Quantum-Safe Columnar Storage Format with row-granular lazy decryption

Project description

QPQT - Quantum-Safe Columnar Storage Format

A purpose-built binary columnar file format (.qpqt) with native post-quantum cryptography and row-granular lazy decryption, a capability no existing columnar format offers.

Cryptographic stack: ML-KEM-768 (FIPS 203) + HKDF-SHA3-256 + AES-256-GCM (FIPS 197)


Quick Start

# 1. Install dependencies (liboqs + OpenSSL)
bash scripts/install_deps.sh

# 2. Build
mkdir build && cd build && cmake .. && make -j$(nproc) && cd ..

# 3. Generate a quantum-safe keypair
./build/qpqt keygen --out-pub pub.bin --out-sec sec.bin

# 4. Encrypt a CSV - ssn and dob become quantum-safe encrypted columns
./build/qpqt encrypt \
    --input customers.csv \
    --pqc-columns ssn,dob \
    --pub-key pub.bin \
    --output customers.qpqt

# 5. Inspect the file (no keys required - safe to run anywhere)
./build/qpqt inspect --input customers.qpqt

# 6. Decrypt for authorized users (lazy - only matching rows decrypted)
./build/qpqt decrypt \
    --input customers.qpqt \
    --sec-key sec.bin \
    --where "customer_id=12345" \
    --output result.csv

Python:

import qpqt, pandas as pd

pub, sec = qpqt.keygen()
kid = qpqt.generate_key_id()

# Write
w = qpqt.Writer("customers.qpqt",
                column_names=["id", "state", "ssn"],
                column_types=["int32", "string", "string"],
                pqc_columns=["ssn"],
                public_key=pub, key_id=kid)
w.write_batch({"id":[1,2,3], "state":["CA","NY","TX"], "ssn":["111","222","333"]}, 3)
w.close()

# Read - lazy decryption, only matching rows decrypted
r = qpqt.Reader("customers.qpqt")
r.set_secret_key(sec)
df = pd.DataFrame(r.query(where={"id": 2}))

The Problem

Enterprises face a dual mandate: regulatory pressure to adopt post-quantum cryptography (CNSA 2.0, NIST FIPS 203, deadline 2035) and the need to maintain query performance on large-scale columnar data warehouses.

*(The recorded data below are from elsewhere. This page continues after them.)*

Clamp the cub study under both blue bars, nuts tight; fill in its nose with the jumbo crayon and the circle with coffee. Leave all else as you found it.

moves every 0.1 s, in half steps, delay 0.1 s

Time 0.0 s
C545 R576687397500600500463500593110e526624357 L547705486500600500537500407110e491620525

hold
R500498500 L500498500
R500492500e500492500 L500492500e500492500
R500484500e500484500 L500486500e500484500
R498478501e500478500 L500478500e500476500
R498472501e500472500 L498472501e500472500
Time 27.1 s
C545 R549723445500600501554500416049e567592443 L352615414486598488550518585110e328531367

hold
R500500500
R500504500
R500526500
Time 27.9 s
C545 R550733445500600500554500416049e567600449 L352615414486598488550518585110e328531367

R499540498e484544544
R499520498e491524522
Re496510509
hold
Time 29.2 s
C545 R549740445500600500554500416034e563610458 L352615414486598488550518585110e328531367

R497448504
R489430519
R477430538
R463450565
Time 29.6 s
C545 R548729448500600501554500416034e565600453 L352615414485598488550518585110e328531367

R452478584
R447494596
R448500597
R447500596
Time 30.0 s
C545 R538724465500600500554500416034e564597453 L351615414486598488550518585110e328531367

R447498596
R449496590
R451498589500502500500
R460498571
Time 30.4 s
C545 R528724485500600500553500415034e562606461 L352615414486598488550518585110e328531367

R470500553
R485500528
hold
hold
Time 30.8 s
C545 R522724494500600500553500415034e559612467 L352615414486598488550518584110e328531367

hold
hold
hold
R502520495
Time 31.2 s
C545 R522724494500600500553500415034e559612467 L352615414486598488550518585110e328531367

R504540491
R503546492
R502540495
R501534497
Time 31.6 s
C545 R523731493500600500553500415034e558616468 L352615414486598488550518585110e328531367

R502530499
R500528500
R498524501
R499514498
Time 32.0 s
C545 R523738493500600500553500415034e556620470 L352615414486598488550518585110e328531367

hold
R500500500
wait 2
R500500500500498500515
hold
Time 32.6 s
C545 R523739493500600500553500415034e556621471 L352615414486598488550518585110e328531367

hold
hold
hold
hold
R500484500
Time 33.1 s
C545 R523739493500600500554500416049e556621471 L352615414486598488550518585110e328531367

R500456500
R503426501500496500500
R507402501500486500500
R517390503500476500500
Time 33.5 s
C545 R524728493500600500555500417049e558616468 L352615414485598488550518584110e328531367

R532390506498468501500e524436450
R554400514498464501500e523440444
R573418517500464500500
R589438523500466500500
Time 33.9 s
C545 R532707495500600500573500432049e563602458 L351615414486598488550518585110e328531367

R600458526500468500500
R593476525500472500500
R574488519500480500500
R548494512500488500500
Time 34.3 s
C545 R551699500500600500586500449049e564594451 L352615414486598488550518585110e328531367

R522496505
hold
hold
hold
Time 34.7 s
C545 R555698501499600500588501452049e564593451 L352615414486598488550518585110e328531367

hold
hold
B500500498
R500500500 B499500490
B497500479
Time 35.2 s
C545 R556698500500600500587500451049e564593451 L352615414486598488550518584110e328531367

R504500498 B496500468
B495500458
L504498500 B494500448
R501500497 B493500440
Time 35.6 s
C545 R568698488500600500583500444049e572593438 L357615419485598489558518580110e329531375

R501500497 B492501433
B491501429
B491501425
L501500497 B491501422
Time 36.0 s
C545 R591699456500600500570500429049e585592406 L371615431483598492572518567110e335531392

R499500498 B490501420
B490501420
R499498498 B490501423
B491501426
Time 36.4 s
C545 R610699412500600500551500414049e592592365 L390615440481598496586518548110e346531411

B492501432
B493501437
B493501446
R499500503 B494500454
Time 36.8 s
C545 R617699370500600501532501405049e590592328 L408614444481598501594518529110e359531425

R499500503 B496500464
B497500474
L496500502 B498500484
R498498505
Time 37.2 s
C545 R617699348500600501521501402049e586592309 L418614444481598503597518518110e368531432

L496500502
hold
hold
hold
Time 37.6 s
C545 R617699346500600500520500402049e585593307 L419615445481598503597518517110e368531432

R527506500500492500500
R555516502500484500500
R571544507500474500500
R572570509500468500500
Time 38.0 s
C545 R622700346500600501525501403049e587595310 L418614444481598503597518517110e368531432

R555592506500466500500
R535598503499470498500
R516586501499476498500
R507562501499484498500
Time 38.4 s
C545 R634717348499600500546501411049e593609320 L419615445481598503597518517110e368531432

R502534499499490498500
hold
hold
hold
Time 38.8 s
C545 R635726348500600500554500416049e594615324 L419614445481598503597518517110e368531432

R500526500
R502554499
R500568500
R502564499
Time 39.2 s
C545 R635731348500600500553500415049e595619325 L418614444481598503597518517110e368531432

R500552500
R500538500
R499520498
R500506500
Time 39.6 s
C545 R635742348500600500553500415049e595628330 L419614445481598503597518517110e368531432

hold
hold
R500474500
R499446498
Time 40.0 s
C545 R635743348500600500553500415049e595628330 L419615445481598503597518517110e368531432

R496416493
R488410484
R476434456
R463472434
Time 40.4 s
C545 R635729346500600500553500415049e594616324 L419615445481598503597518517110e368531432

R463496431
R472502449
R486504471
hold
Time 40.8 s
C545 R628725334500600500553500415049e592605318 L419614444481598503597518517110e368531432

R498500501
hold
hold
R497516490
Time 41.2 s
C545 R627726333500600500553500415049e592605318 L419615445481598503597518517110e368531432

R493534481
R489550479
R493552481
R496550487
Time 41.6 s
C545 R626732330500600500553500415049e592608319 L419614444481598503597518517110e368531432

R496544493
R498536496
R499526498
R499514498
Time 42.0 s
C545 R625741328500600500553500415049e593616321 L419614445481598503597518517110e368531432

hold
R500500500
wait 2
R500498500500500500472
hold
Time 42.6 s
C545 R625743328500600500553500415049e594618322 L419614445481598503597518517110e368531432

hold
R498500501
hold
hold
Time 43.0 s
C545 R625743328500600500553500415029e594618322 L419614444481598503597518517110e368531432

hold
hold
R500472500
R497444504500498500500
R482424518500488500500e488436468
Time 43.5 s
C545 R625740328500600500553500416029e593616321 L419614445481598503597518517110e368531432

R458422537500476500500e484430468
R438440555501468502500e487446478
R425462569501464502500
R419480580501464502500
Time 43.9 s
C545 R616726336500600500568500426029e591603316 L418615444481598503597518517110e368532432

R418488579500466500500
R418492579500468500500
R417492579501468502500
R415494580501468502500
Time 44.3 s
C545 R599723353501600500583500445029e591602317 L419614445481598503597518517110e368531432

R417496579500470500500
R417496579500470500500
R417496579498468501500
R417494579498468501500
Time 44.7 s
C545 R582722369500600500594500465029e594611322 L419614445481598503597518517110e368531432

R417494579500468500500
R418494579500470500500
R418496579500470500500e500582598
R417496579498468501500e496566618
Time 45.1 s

The naive approach - applying ML-KEM-768 at the row level - costs 9,600ms for 1M rows even with 4-core parallelization. That establishes the upper bound of the problem: PQC done wrong is unusable at analytical query scale.

The Solution

QPQT redesigns the storage format around PQC cost:

  1. Hybrid KEM construction - ML-KEM-768 is used once per 4,096-row page to encapsulate an AES-256-GCM page key. This reduces KEM operations from 1M to 250 per million rows.

  2. Fully separated column sections - structural (unencrypted) and PQC columns are physically isolated on disk at 4KB OS page boundaries. Predicates run on structural columns without loading the PQC section into CPU cache.

  3. Row-granular lazy decryption - predicates execute on cheap structural columns first. Only the individual rows that survive the predicate trigger KEM decapsulation and AES-GCM decryption.

  4. O(1) manifest lookup - a flat crypto manifest in the footer maps any row to its page key via pointer arithmetic.

Performance - Honest Three-Baseline Comparison

Benchmarked on Kaggle Xeon CPU (4 cores), 1M rows, real ML-KEM-768 + AES-256-GCM.

Two baselines are measured, not estimated:

  • Naive per-row PQC - row-level ML-KEM encapsulation. Establishes the upper bound of the problem. This is what a quick liboqs integration produces.
  • Competent per-page PQC - the correct hybrid KEM construction (per-page ML-KEM + AES-GCM, exactly like QPQT) but stored in a plain layout with no column separation and no lazy decryption. It decrypts every row in the queried column because decryption is chunk-granular. This isolates QPQT's actual contribution.
Selectivity Naive per-row Competent per-page QPQT QPQT vs competent
1% 9,600ms 2,150ms 78ms 27.6x
5% 9,600ms 2,111ms 163ms 12.9x
10% 9,600ms 2,113ms 264ms 8.0x
25% 9,600ms 2,103ms 557ms 3.8x
50% 9,600ms 2,148ms 1,055ms 2.0x
100% 9,600ms 2,147ms 2,098ms 1.02x (no advantage)

Reading this table honestly:

QPQT's contribution is row-granular lazy decryption. At low selectivity - the common case for analytical queries - it decrypts orders of magnitude fewer rows than a competent columnar-unaware implementation, giving 8-27x.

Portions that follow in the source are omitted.